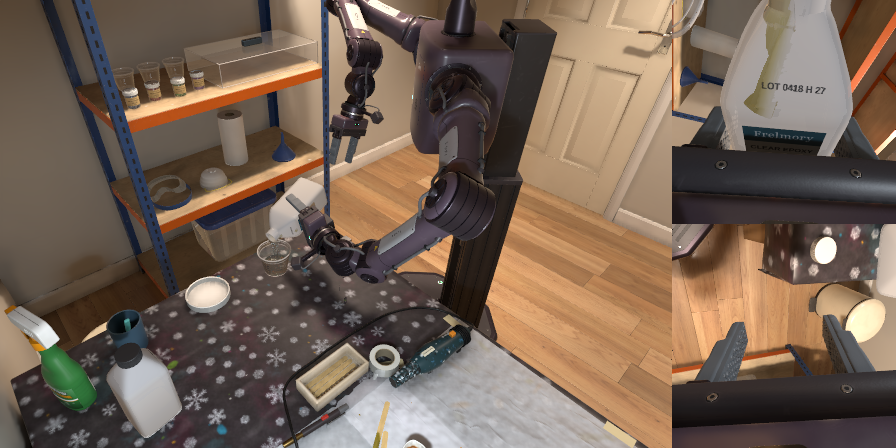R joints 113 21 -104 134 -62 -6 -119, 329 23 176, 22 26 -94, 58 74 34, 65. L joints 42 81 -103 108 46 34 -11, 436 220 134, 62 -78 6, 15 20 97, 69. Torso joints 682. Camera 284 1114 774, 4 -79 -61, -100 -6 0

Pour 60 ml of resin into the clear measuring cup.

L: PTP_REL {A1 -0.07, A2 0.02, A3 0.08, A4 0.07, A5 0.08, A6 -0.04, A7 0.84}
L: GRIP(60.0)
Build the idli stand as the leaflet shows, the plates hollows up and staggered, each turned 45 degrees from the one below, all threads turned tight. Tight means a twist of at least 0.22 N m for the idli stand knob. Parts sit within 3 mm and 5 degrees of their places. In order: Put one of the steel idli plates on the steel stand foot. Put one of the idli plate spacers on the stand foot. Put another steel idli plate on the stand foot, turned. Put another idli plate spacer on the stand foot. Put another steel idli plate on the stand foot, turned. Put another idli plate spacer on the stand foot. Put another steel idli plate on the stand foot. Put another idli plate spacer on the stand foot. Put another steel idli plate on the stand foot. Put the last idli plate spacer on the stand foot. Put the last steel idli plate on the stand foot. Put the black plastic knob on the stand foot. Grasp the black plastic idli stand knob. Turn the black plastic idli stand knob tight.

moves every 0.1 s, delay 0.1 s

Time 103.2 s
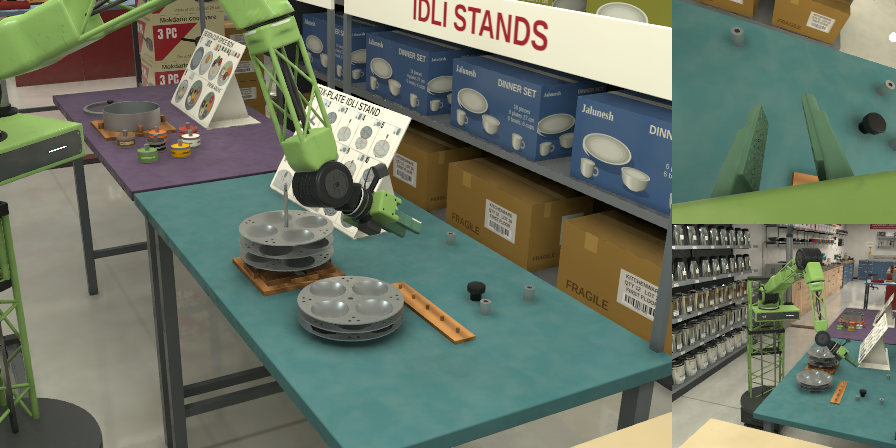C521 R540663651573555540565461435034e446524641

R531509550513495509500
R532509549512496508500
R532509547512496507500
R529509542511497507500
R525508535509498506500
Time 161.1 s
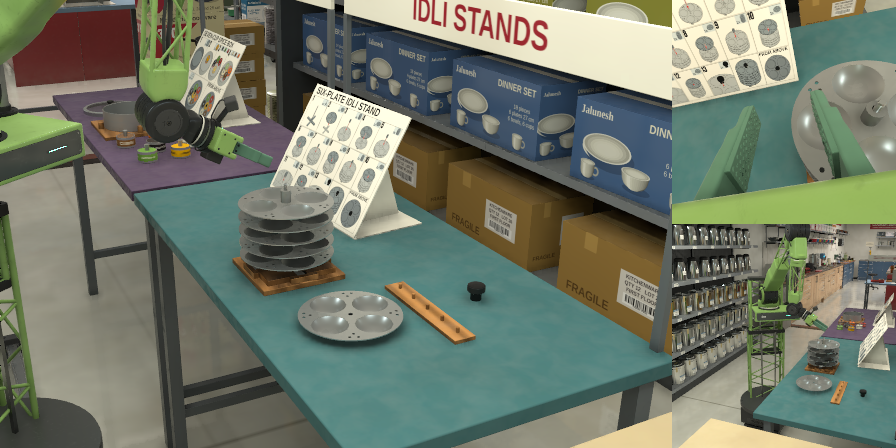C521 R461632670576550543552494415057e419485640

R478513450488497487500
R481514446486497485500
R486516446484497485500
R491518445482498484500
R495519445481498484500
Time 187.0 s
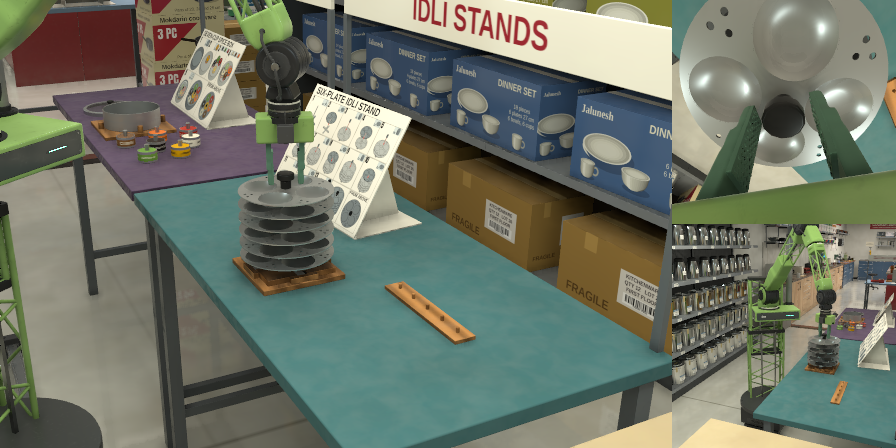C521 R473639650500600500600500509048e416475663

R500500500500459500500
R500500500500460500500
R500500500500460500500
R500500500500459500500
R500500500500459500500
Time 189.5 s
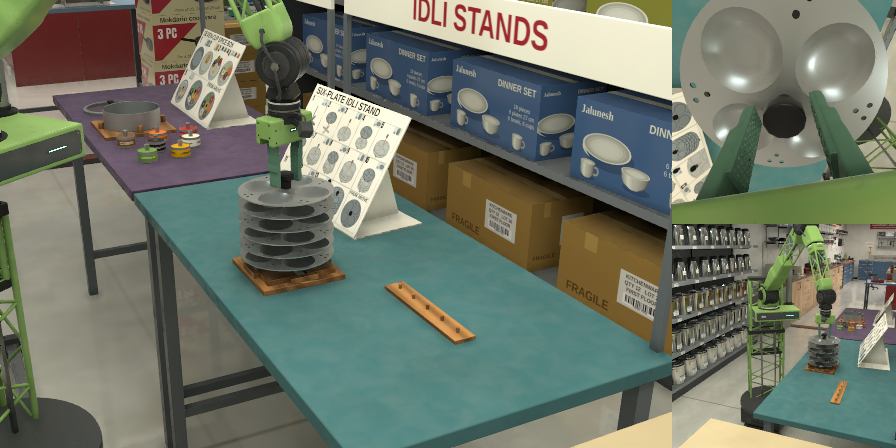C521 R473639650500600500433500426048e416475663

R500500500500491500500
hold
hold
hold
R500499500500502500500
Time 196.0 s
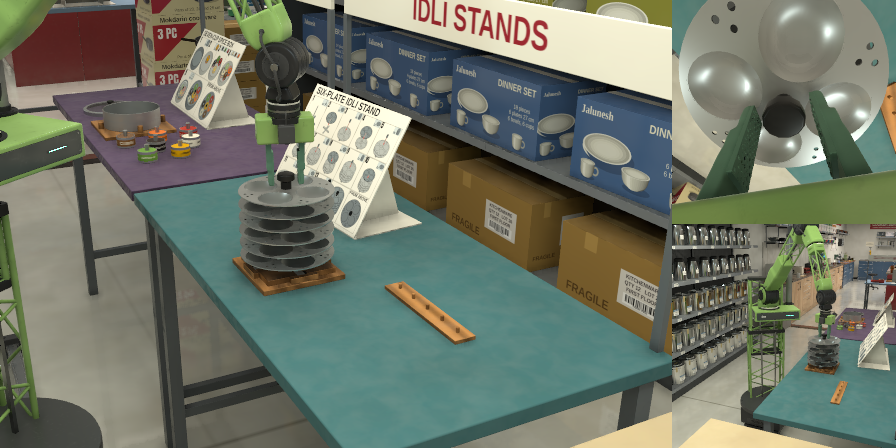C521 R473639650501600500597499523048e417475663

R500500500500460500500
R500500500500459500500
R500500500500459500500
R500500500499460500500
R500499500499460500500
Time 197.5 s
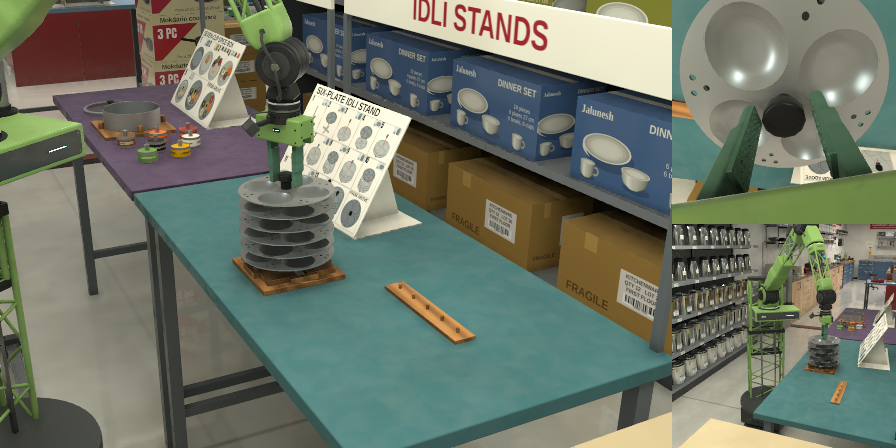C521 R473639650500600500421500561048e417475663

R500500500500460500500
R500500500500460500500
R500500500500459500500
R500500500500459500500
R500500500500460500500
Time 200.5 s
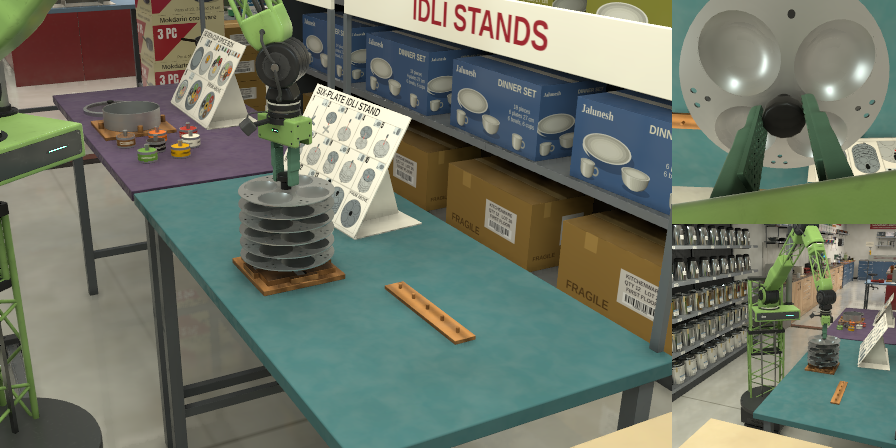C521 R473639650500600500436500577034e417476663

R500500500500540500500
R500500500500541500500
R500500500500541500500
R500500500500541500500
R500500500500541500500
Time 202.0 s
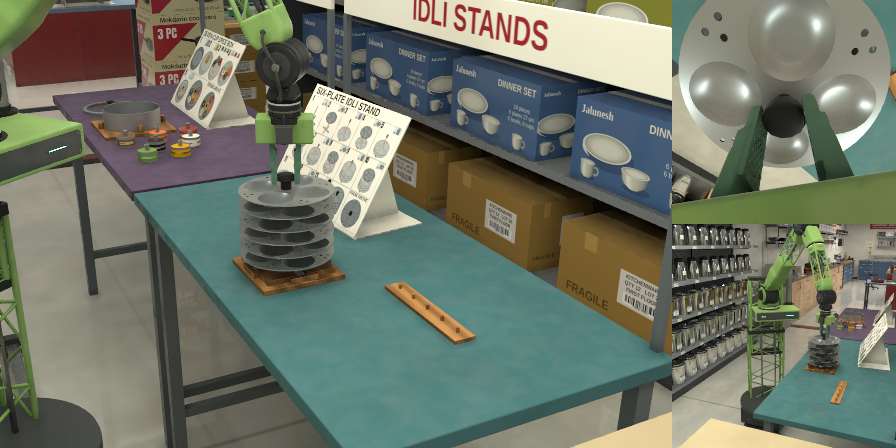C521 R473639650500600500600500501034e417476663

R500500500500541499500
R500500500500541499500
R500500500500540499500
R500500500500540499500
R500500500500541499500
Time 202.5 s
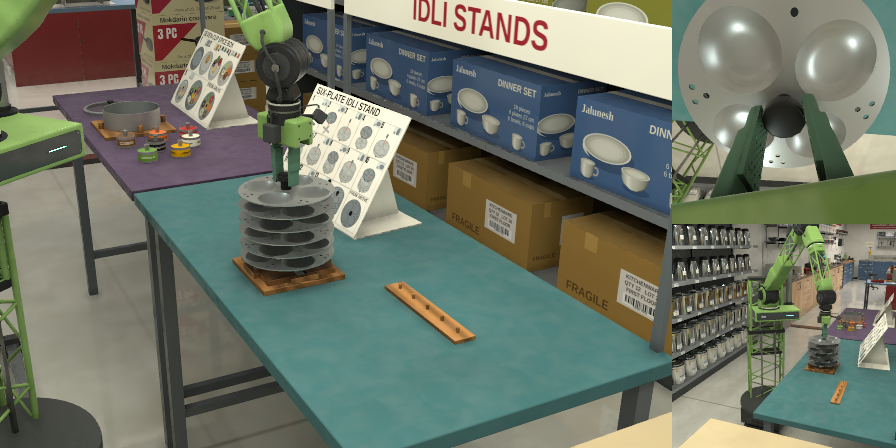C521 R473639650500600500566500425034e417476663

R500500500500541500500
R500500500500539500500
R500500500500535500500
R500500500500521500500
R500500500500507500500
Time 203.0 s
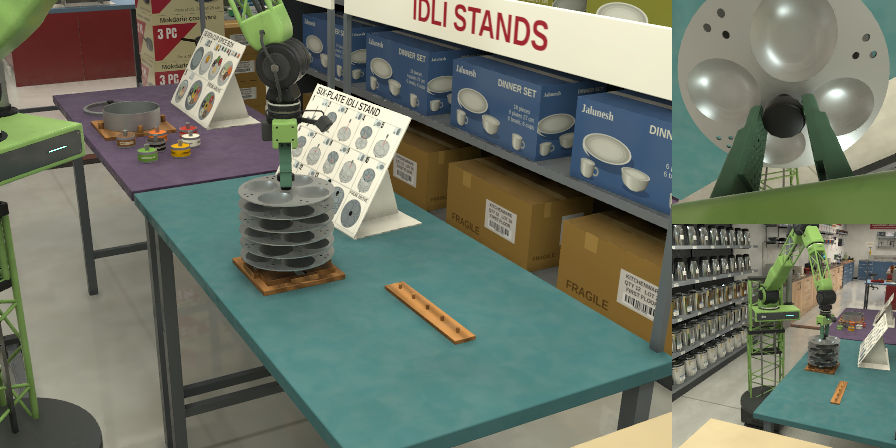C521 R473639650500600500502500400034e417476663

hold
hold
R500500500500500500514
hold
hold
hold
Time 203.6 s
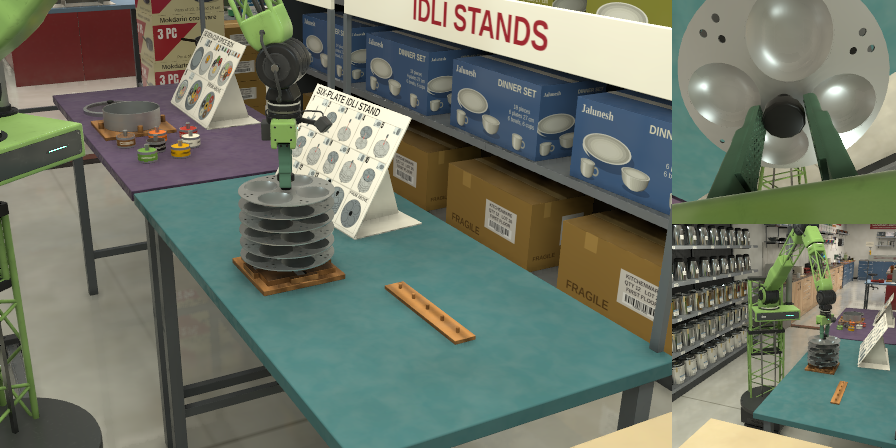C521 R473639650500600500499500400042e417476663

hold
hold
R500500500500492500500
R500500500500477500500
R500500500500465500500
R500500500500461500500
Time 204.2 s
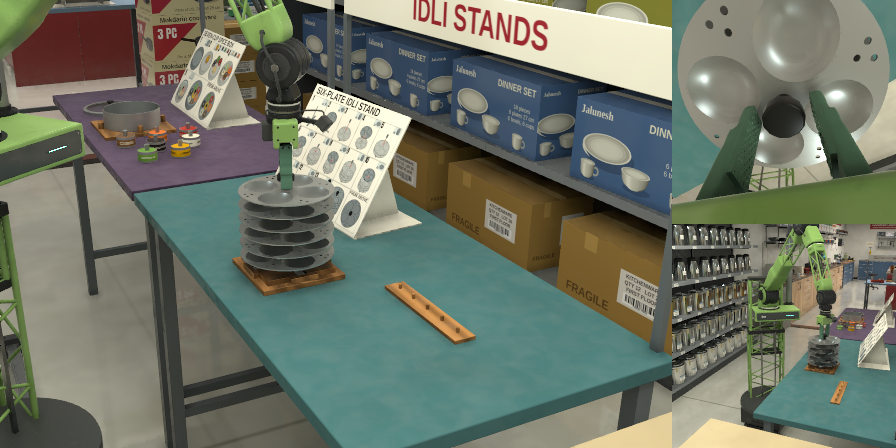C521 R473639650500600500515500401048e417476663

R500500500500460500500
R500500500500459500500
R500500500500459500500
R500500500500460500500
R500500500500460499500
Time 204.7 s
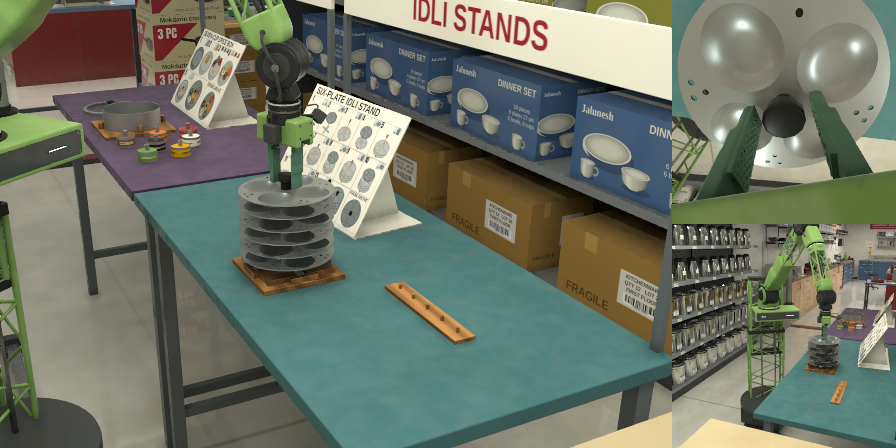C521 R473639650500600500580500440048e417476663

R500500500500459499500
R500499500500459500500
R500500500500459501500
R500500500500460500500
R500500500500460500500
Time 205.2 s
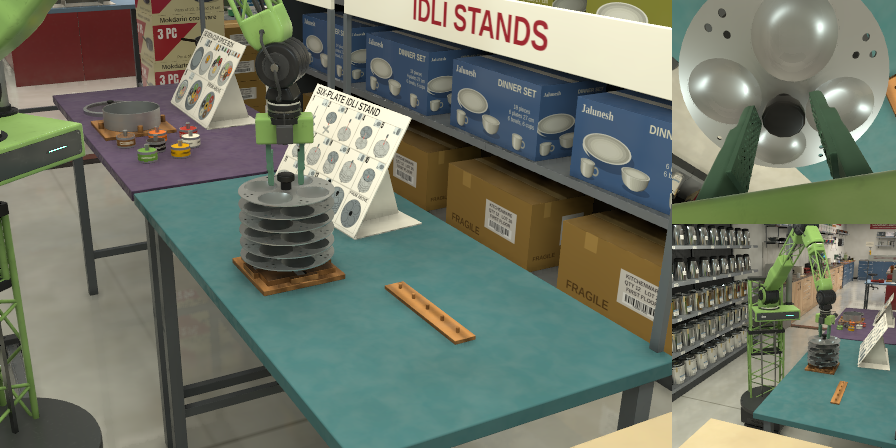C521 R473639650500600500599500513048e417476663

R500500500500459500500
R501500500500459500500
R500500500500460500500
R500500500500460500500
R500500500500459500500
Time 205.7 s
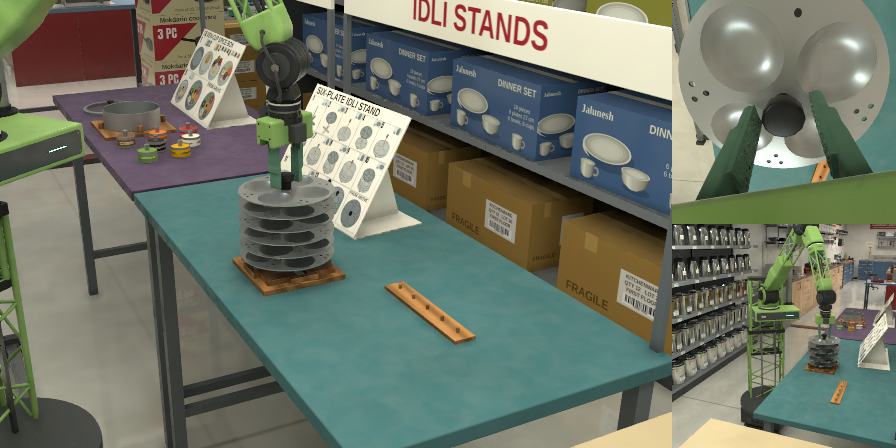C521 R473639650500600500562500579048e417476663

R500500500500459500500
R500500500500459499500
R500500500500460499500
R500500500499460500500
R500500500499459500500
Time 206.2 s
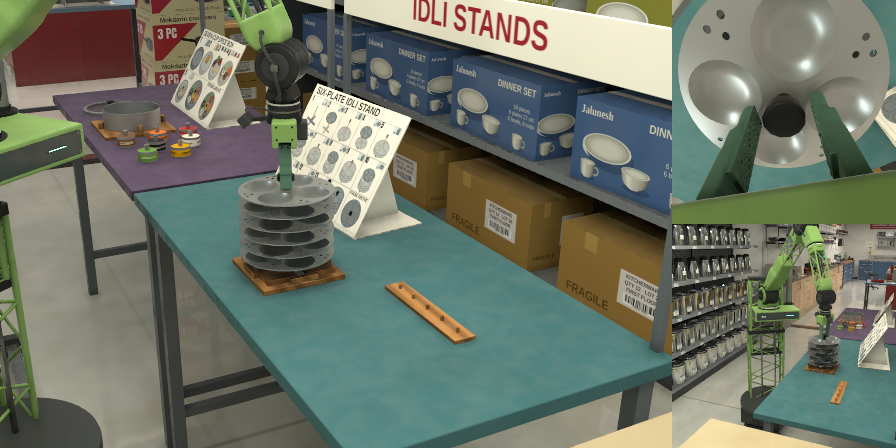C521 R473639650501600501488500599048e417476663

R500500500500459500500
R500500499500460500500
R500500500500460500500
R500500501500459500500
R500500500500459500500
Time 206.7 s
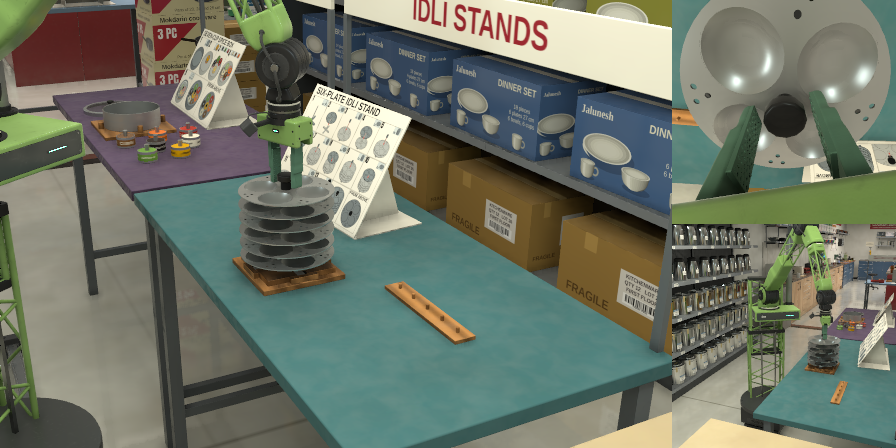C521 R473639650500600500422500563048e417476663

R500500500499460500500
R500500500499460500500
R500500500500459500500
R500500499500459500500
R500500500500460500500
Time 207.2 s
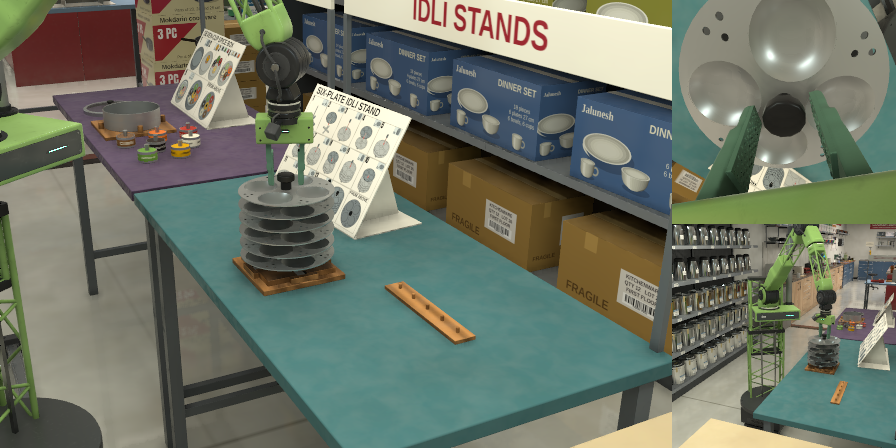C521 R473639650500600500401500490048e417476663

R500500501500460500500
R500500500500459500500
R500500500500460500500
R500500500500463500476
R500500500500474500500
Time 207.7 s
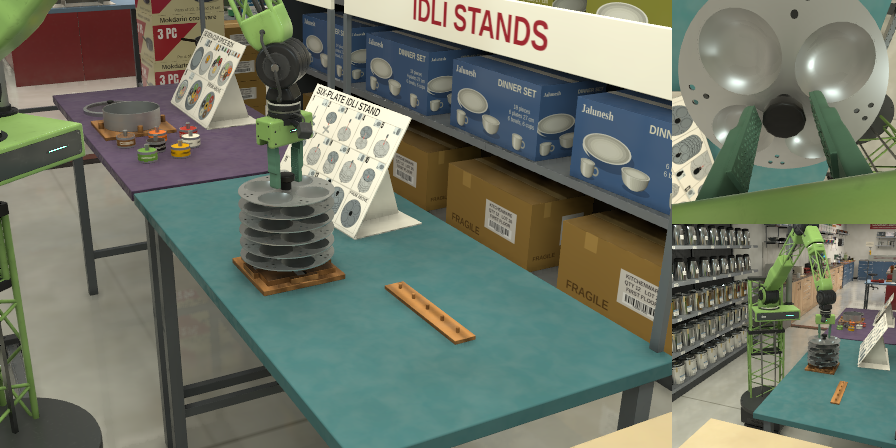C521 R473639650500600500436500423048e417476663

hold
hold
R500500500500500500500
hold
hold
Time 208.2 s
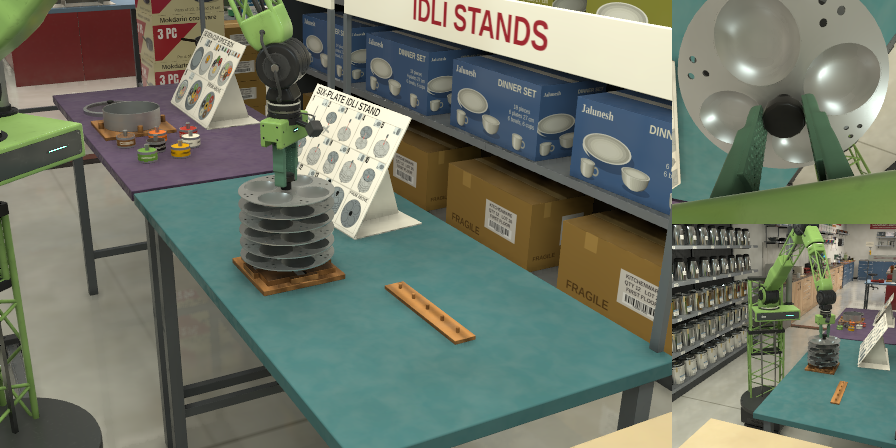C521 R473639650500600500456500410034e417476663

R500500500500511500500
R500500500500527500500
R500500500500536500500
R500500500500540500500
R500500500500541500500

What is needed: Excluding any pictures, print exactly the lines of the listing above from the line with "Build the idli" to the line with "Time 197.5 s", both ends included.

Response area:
Build the idli stand as the leaflet shows, the plates hollows up and staggered, each turned 45 degrees from the one below, all threads turned tight. Tight means a twist of at least 0.22 N m for the idli stand knob. Parts sit within 3 mm and 5 degrees of their places. In order: Put one of the steel idli plates on the steel stand foot. Put one of the idli plate spacers on the stand foot. Put another steel idli plate on the stand foot, turned. Put another idli plate spacer on the stand foot. Put another steel idli plate on the stand foot, turned. Put another idli plate spacer on the stand foot. Put another steel idli plate on the stand foot. Put another idli plate spacer on the stand foot. Put another steel idli plate on the stand foot. Put the last idli plate spacer on the stand foot. Put the last steel idli plate on the stand foot. Put the black plastic knob on the stand foot. Grasp the black plastic idli stand knob. Turn the black plastic idli stand knob tight.

moves every 0.1 s, delay 0.1 s

Time 103.2 s
C521 R540663651573555540565461435034e446524641

R531509550513495509500
R532509549512496508500
R532509547512496507500
R529509542511497507500
R525508535509498506500
Time 161.1 s
C521 R461632670576550543552494415057e419485640

R478513450488497487500
R481514446486497485500
R486516446484497485500
R491518445482498484500
R495519445481498484500
Time 187.0 s
C521 R473639650500600500600500509048e416475663

R500500500500459500500
R500500500500460500500
R500500500500460500500
R500500500500459500500
R500500500500459500500
Time 189.5 s
C521 R473639650500600500433500426048e416475663

R500500500500491500500
hold
hold
hold
R500499500500502500500
Time 196.0 s
C521 R473639650501600500597499523048e417475663

R500500500500460500500
R500500500500459500500
R500500500500459500500
R500500500499460500500
R500499500499460500500
Time 197.5 s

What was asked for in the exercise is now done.